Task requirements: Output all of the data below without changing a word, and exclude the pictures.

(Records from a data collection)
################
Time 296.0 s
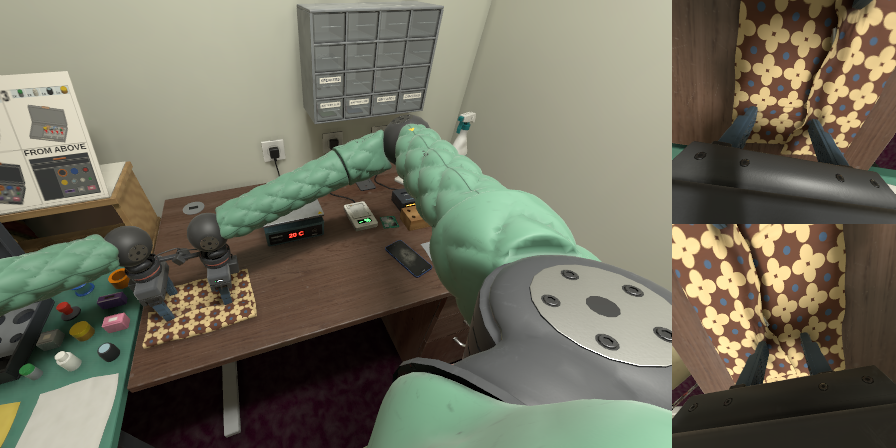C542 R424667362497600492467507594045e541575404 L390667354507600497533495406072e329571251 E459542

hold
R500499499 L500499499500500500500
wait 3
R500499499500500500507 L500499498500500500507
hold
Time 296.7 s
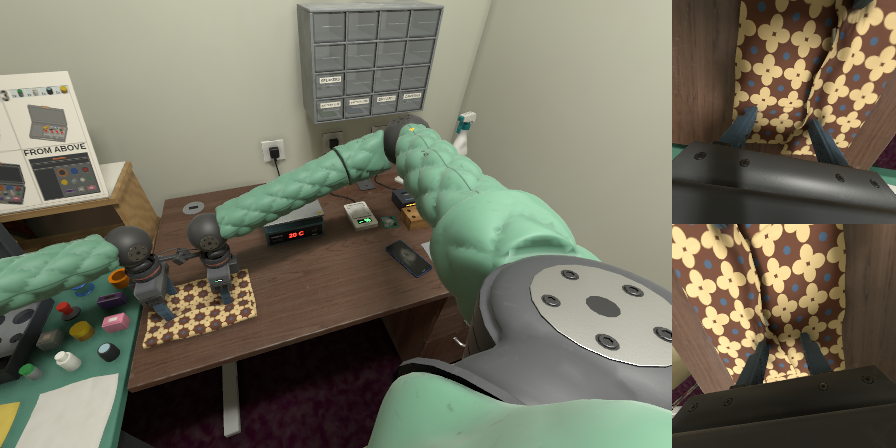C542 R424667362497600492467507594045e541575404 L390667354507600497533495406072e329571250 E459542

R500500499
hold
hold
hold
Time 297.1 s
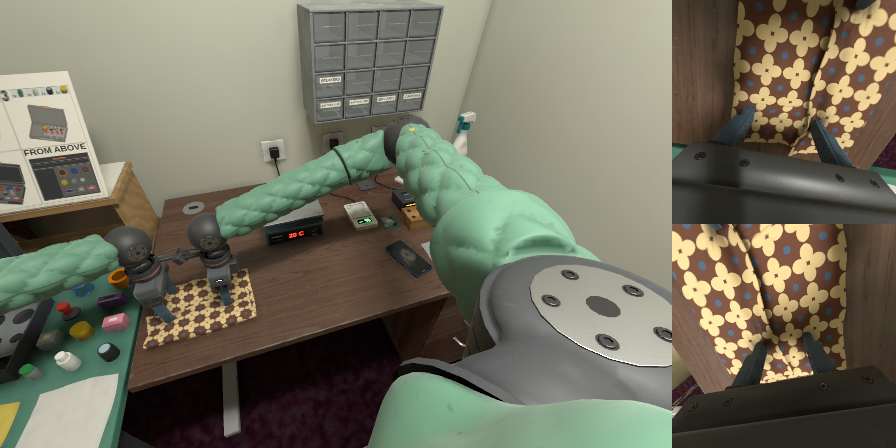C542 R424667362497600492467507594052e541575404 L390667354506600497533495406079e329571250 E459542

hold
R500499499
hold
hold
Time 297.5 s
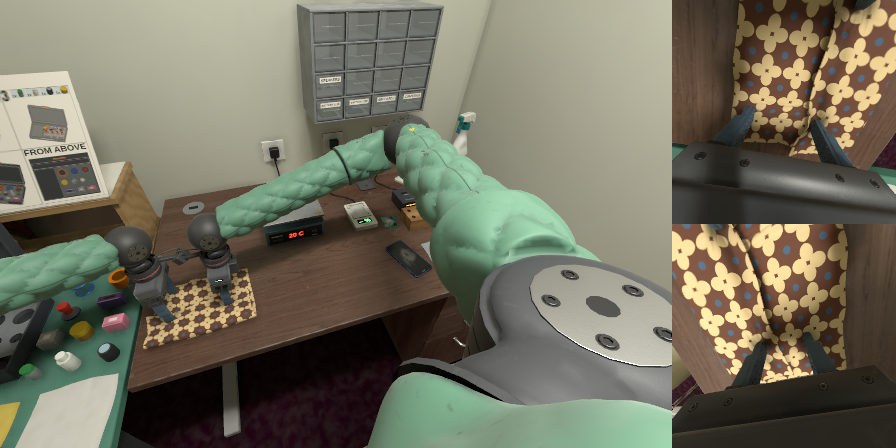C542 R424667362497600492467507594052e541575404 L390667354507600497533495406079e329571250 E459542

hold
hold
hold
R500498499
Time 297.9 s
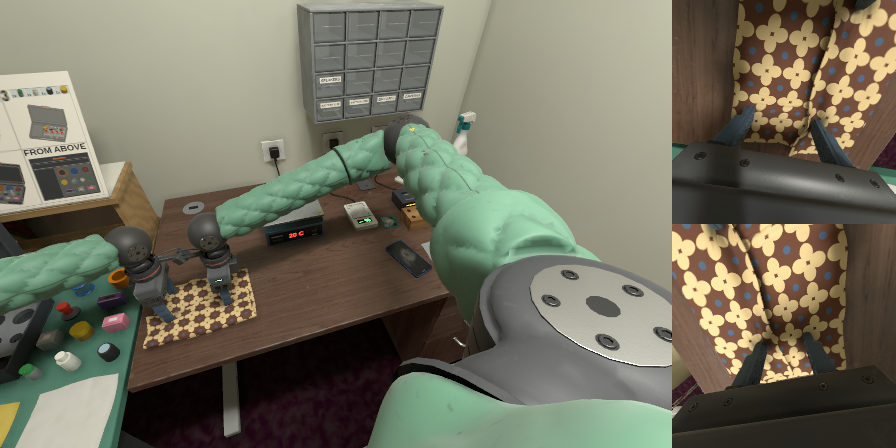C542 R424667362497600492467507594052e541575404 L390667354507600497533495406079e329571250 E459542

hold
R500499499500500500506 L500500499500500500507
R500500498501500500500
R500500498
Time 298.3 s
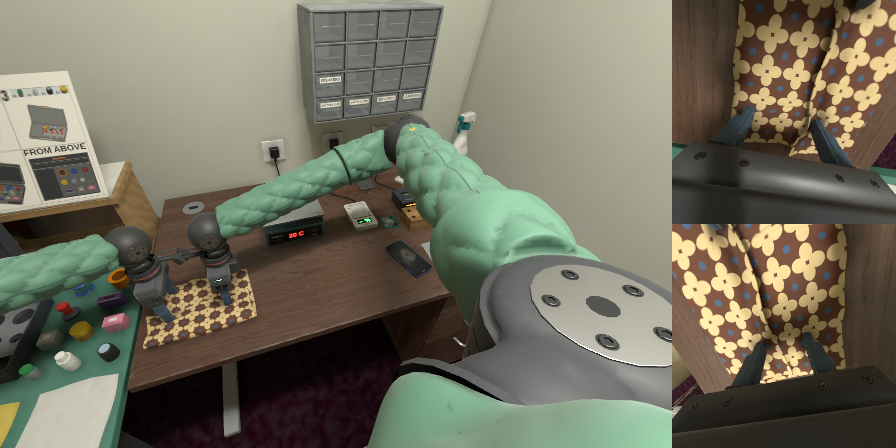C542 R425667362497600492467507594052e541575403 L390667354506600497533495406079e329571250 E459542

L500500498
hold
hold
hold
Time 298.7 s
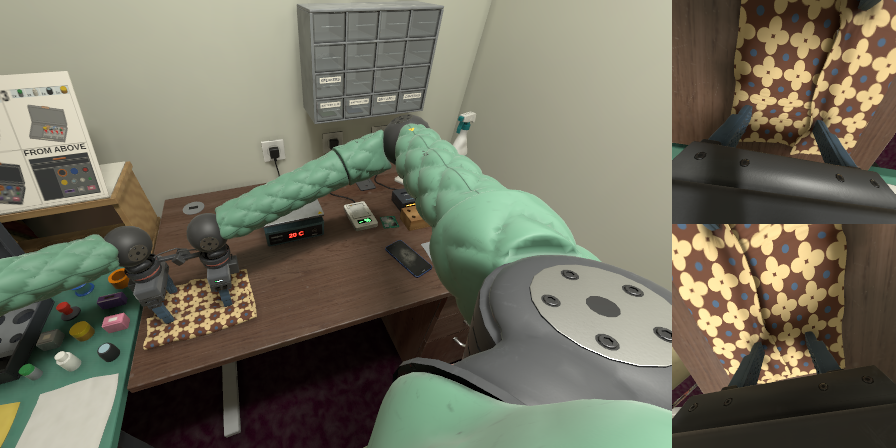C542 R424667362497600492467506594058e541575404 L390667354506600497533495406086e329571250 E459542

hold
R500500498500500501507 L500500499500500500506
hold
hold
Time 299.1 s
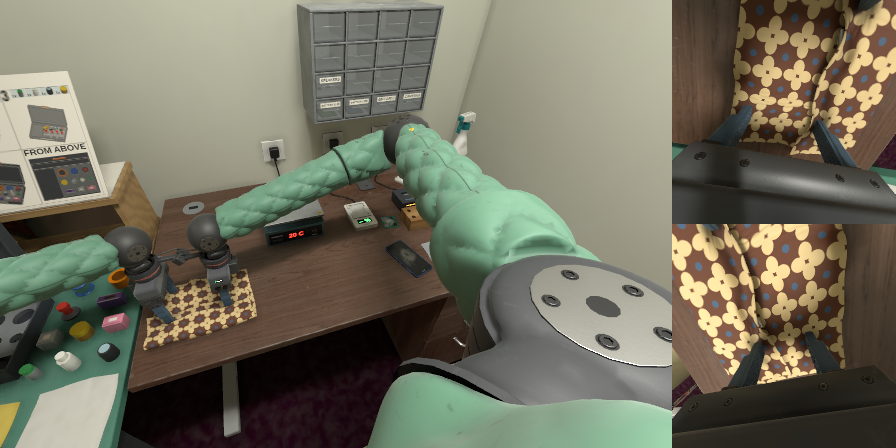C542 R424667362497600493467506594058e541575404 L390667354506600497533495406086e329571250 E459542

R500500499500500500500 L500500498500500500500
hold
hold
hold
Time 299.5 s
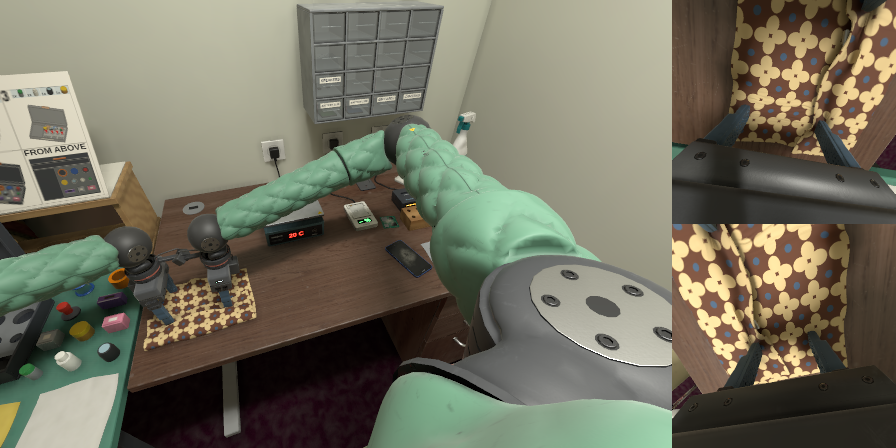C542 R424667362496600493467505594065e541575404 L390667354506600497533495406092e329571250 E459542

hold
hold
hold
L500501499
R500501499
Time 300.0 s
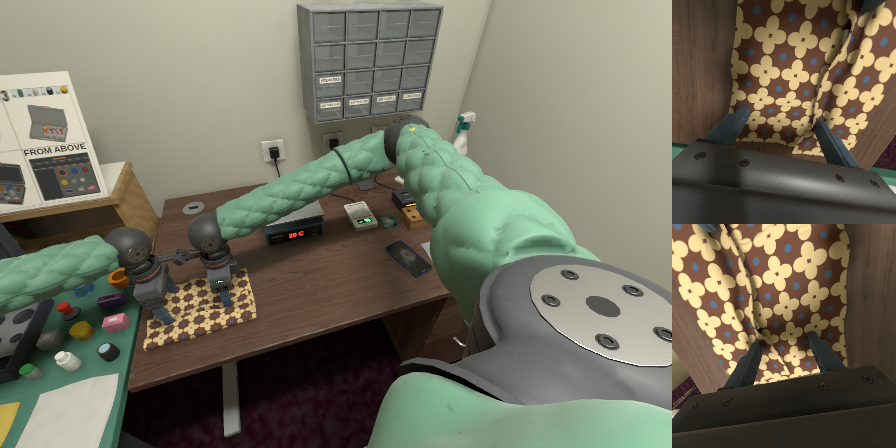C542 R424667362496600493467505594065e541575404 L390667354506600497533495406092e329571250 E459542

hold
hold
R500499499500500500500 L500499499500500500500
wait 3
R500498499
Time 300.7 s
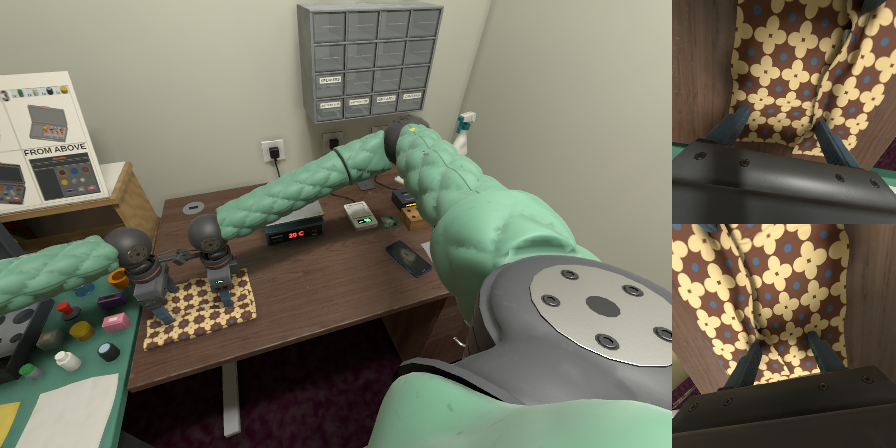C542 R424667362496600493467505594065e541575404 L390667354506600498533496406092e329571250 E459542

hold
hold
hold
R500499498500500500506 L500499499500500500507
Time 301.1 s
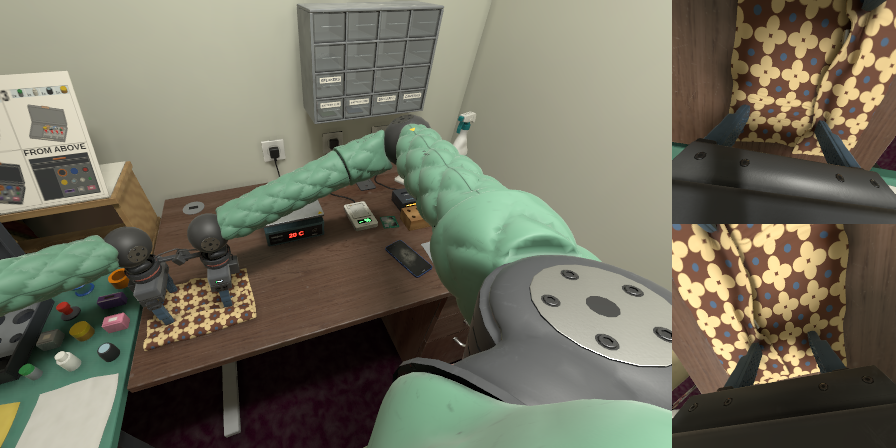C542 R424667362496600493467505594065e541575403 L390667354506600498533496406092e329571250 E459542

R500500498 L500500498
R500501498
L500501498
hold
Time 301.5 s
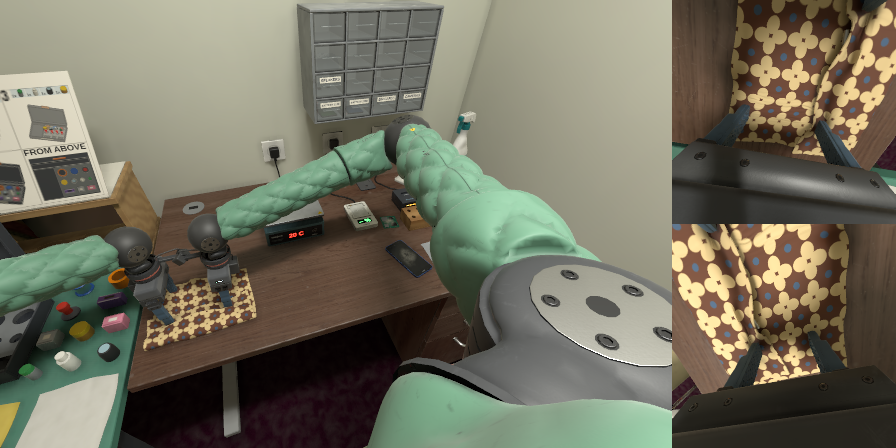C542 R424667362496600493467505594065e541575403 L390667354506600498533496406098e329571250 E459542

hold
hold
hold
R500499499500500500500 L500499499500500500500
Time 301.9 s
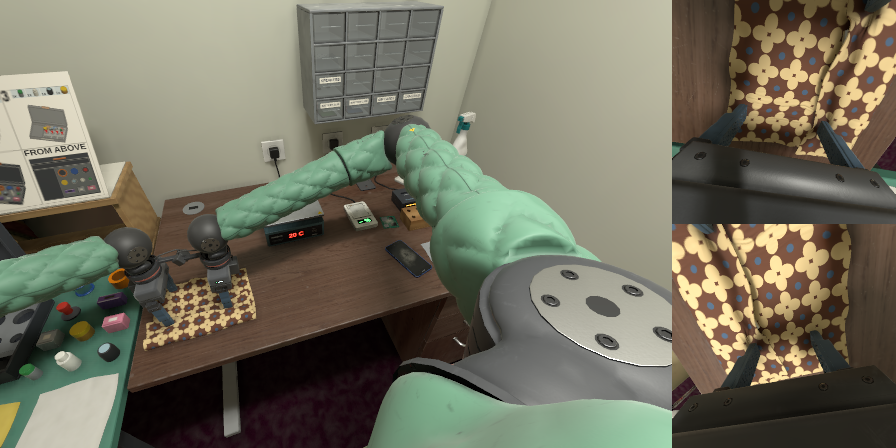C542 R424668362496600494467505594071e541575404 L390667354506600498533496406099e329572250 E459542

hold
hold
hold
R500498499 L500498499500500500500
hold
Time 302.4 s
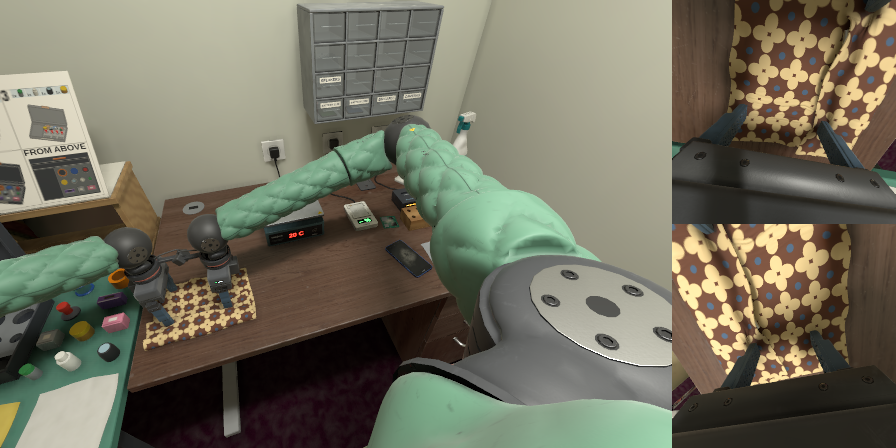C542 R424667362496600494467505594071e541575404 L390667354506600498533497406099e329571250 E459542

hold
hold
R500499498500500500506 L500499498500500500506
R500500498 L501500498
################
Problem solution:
Time 296.0 s
C542 R424667362497600492467507594045e541575404 L390667354507600497533495406072e329571251 E459542

hold
R500499499 L500499499500500500500
wait 3
R500499499500500500507 L500499498500500500507
hold
Time 296.7 s
C542 R424667362497600492467507594045e541575404 L390667354507600497533495406072e329571250 E459542

R500500499
hold
hold
hold
Time 297.1 s
C542 R424667362497600492467507594052e541575404 L390667354506600497533495406079e329571250 E459542

hold
R500499499
hold
hold
Time 297.5 s
C542 R424667362497600492467507594052e541575404 L390667354507600497533495406079e329571250 E459542

hold
hold
hold
R500498499
Time 297.9 s
C542 R424667362497600492467507594052e541575404 L390667354507600497533495406079e329571250 E459542

hold
R500499499500500500506 L500500499500500500507
R500500498501500500500
R500500498
Time 298.3 s
C542 R425667362497600492467507594052e541575403 L390667354506600497533495406079e329571250 E459542

L500500498
hold
hold
hold
Time 298.7 s
C542 R424667362497600492467506594058e541575404 L390667354506600497533495406086e329571250 E459542

hold
R500500498500500501507 L500500499500500500506
hold
hold
Time 299.1 s
C542 R424667362497600493467506594058e541575404 L390667354506600497533495406086e329571250 E459542

R500500499500500500500 L500500498500500500500
hold
hold
hold
Time 299.5 s
C542 R424667362496600493467505594065e541575404 L390667354506600497533495406092e329571250 E459542

hold
hold
hold
L500501499
R500501499
Time 300.0 s
C542 R424667362496600493467505594065e541575404 L390667354506600497533495406092e329571250 E459542

hold
hold
R500499499500500500500 L500499499500500500500
wait 3
R500498499
Time 300.7 s
C542 R424667362496600493467505594065e541575404 L390667354506600498533496406092e329571250 E459542

hold
hold
hold
R500499498500500500506 L500499499500500500507
Time 301.1 s
C542 R424667362496600493467505594065e541575403 L390667354506600498533496406092e329571250 E459542

R500500498 L500500498
R500501498
L500501498
hold
Time 301.5 s
C542 R424667362496600493467505594065e541575403 L390667354506600498533496406098e329571250 E459542

hold
hold
hold
R500499499500500500500 L500499499500500500500
Time 301.9 s
C542 R424668362496600494467505594071e541575404 L390667354506600498533496406099e329572250 E459542

hold
hold
hold
R500498499 L500498499500500500500
hold
Time 302.4 s
C542 R424667362496600494467505594071e541575404 L390667354506600498533497406099e329571250 E459542

hold
hold
R500499498500500500506 L500499498500500500506
R500500498 L501500498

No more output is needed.